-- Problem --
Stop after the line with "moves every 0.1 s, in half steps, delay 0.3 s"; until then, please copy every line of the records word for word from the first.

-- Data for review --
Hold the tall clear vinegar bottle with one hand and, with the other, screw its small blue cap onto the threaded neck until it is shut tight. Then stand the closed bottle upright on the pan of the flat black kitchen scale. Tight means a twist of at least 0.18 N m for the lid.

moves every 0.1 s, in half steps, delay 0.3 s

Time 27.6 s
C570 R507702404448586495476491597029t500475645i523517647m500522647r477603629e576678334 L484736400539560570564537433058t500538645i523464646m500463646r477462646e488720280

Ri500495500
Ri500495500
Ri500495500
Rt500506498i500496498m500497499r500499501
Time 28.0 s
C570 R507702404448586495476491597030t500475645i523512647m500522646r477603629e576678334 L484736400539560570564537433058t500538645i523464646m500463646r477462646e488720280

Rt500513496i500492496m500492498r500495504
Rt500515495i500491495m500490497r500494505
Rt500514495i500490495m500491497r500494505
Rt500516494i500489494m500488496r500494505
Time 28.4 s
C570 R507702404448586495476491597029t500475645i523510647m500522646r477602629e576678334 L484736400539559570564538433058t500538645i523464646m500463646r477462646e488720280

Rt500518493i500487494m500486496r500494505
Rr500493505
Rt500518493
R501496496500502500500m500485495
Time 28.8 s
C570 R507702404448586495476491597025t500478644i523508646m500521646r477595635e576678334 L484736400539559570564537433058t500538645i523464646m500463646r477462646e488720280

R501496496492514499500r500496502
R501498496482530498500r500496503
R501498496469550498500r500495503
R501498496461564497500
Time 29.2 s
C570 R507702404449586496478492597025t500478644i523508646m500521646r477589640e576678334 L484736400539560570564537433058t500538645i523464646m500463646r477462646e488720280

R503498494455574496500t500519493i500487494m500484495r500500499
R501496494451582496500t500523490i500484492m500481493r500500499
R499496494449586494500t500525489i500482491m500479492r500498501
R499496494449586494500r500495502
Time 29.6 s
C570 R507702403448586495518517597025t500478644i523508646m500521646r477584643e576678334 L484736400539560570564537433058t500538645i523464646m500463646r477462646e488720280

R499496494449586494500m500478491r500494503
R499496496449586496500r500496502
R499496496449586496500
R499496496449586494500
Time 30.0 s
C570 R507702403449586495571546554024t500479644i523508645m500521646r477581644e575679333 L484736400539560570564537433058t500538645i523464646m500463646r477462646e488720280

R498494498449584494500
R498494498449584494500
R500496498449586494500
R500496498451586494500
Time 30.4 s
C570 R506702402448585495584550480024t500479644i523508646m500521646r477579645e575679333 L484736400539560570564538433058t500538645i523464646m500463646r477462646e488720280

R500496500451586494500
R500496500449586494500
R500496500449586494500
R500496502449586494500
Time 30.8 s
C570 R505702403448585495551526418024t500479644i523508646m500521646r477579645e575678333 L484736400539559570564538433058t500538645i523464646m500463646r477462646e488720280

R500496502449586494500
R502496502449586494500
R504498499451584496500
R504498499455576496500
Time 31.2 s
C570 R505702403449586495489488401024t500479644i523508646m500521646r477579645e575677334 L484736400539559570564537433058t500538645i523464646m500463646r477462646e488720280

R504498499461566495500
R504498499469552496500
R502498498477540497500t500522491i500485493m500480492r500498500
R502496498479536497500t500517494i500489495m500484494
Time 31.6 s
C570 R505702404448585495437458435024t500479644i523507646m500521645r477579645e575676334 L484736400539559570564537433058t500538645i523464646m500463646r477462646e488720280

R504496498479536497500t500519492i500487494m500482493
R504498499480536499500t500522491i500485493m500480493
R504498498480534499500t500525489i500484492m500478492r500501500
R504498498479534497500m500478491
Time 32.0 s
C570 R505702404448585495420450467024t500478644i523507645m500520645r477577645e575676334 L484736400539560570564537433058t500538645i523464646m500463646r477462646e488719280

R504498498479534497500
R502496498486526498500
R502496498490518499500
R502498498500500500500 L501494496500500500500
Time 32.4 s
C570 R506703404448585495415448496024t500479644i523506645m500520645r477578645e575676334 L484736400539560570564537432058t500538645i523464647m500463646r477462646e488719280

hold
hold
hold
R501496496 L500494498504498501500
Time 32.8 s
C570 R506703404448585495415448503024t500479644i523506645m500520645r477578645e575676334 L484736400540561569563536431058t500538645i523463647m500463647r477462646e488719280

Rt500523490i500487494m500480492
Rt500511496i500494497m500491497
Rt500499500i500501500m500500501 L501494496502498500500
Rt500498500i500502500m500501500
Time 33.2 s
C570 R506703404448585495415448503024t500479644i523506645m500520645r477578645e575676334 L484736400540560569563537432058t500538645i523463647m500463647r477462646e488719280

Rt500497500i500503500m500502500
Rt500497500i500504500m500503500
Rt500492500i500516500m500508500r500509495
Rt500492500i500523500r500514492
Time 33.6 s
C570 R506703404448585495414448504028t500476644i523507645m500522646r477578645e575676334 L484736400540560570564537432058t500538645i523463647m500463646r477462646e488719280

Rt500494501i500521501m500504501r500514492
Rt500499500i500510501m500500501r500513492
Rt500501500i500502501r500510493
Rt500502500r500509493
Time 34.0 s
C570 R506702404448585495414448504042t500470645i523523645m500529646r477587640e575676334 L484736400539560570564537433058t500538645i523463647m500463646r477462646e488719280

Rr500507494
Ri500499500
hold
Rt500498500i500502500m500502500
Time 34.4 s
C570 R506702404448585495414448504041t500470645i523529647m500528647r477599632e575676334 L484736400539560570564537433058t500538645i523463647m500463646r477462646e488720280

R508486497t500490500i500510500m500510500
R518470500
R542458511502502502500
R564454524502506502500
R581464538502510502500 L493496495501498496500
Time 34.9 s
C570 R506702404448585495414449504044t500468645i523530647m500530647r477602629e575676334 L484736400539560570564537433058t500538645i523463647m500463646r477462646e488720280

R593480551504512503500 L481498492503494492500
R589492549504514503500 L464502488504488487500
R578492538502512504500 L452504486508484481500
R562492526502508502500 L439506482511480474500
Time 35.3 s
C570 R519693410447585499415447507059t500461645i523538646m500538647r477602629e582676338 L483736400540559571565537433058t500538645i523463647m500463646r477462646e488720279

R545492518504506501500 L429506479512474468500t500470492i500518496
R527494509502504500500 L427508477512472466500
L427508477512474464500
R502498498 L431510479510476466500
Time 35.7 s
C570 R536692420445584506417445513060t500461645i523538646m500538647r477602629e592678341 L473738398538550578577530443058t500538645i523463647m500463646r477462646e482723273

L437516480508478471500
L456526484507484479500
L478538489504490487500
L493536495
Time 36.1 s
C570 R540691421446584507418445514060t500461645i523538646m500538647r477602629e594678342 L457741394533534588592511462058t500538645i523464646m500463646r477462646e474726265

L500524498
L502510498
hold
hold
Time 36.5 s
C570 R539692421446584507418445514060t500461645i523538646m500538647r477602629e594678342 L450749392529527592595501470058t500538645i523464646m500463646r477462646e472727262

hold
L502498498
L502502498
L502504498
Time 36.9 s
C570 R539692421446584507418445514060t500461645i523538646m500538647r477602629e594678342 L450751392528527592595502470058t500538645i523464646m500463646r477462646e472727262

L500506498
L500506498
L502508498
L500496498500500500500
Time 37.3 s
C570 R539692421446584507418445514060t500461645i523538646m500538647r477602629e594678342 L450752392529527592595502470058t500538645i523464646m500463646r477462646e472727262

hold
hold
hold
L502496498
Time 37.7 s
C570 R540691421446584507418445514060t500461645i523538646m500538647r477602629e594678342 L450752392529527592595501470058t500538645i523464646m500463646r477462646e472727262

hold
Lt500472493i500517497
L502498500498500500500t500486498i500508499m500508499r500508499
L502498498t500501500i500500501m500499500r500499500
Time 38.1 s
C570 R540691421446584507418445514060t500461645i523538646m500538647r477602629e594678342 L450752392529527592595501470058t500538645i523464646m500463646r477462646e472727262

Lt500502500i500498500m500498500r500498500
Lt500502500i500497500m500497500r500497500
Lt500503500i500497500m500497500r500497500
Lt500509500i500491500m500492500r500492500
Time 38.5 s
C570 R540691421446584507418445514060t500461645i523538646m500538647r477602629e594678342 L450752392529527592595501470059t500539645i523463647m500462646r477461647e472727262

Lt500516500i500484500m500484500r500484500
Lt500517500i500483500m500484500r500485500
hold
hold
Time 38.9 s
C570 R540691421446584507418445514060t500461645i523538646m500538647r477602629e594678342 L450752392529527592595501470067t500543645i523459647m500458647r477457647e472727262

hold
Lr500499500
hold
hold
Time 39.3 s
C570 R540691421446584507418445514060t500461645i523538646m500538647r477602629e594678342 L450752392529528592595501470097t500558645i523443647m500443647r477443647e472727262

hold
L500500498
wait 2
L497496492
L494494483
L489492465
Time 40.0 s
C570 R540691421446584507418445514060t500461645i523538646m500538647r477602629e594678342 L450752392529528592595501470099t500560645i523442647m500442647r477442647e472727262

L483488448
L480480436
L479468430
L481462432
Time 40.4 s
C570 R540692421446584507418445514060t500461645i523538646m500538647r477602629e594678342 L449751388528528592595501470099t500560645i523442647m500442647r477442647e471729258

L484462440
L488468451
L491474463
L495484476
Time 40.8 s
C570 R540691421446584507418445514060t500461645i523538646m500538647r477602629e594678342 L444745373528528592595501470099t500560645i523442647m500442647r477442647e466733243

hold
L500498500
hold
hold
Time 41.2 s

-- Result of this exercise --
Hold the tall clear vinegar bottle with one hand and, with the other, screw its small blue cap onto the threaded neck until it is shut tight. Then stand the closed bottle upright on the pan of the flat black kitchen scale. Tight means a twist of at least 0.18 N m for the lid.

moves every 0.1 s, in half steps, delay 0.3 s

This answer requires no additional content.